Our selection this week is by Charles B. Widmeyer, who was born July 19, 1884 in Morgan, West Virginia and died December 14, 1974, in Los Angeles, California. Widmeyer served as president of Point Loma Nazarene University (1923-1926) and chairman of the Nazarene Department of Ministerial Relief (1923-1948). “Come and Dine” is probably his best-known hymn, which he wrote in 1906 to go with a sermon he was preparing on John 21:12 in the Epilogue to John’s gospel. “Now come and have some breakfast!” Jesus said. None of the disciples dared to ask him, “Who are you?” They knew it was the Lord. This is of course the early-morning beachside fish-fry with Jesus and the disciples shortly after his Resurrection. On this basis, I suppose the hymn fits quite well into the Eastertide season.
I remember singing many hymns in my youth, and I recall how I would balance the open hymnal on the back of the pew in front of me — the pew backs having a flattened top rather than a rounded one. It was always a game with me to see how early could close the hymnal and slip it back into the rack on the pew-back while still remembering the remaining words to the end of the hymn. I don’t think I would have done well with this selection, as I now really only recalled the first two lines in the chorus without looking up the lyrics. With most of the hymns from my youth, I remember more of them than this, particularly the ones I knew well at the time.
Come and Dine
Jesus has a table spread where the saints of God are fed
He invites his chosen people come and dine
With his manna he doth feed and supplies our every need
Oh tis sweet to sup with Jesus all the time.
Come and dine the Master calleth come and dine
You may feast at Jesus table all the time
He who fed the multitude turned the water into wine
To the hungry calleth now come and dine.
The disciples came to land thus obeying Christ’s command
For the Master called unto them come and dine
There they found their heart’s desire bread and fish upon the fire
Thus he satisfies the hungry every time.
Soon the lamb will take his bride to be ever at his side
All the host of heaven will assembled be
Oh twill be a glorious sight all the saints in spotless white
And with Jesus they will feast eternally.
I remember this song, and as a matter of fact my husband sang it this past Wed. night at Bible study, accompanying himself with his guitar. He likes to say it combines his 2 favorite things – eating and music. Of course, he then pointed out that the song was referring to spiritual food. (Actually it uses the physical to make an analogy to the spiritual.) I think I was introduced to this song in my youth by our pastor, the late Bill Hopkins. He taught us quite a few songs from our hymnals that we had not sung before.
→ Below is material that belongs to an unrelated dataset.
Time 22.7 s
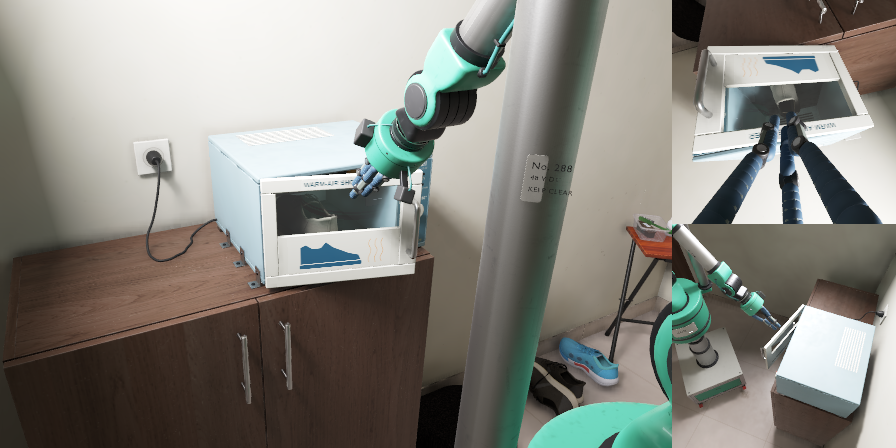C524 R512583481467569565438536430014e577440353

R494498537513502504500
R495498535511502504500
I like the way the song is set up: the first verse lays out the subject, the refrain is an invitation to the listener, the second verse gives a specific example, and the last verse is wonderful anticipation of heaven. (I find myself looking at songs this way because when I sing in front of a group with my husband, I try to have the words memorized.) I find that the more I look at the lyrics of this hymn, the more I like it.
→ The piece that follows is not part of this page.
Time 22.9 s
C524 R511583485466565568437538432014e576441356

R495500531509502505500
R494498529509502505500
Have not thought of this hymn in years. It was a favorite of a former pastor, and we sang it a lot many years ago.
Thanks for posting it…brings back good memories.
So cool to see this song. Sang it way back in the day 1963, in a little United Pentecostal Church, in Chicago Heights, Il, at the time it was just a little store front.
As a teen ager going through a very tough home life it brought great joy to me to sing this song.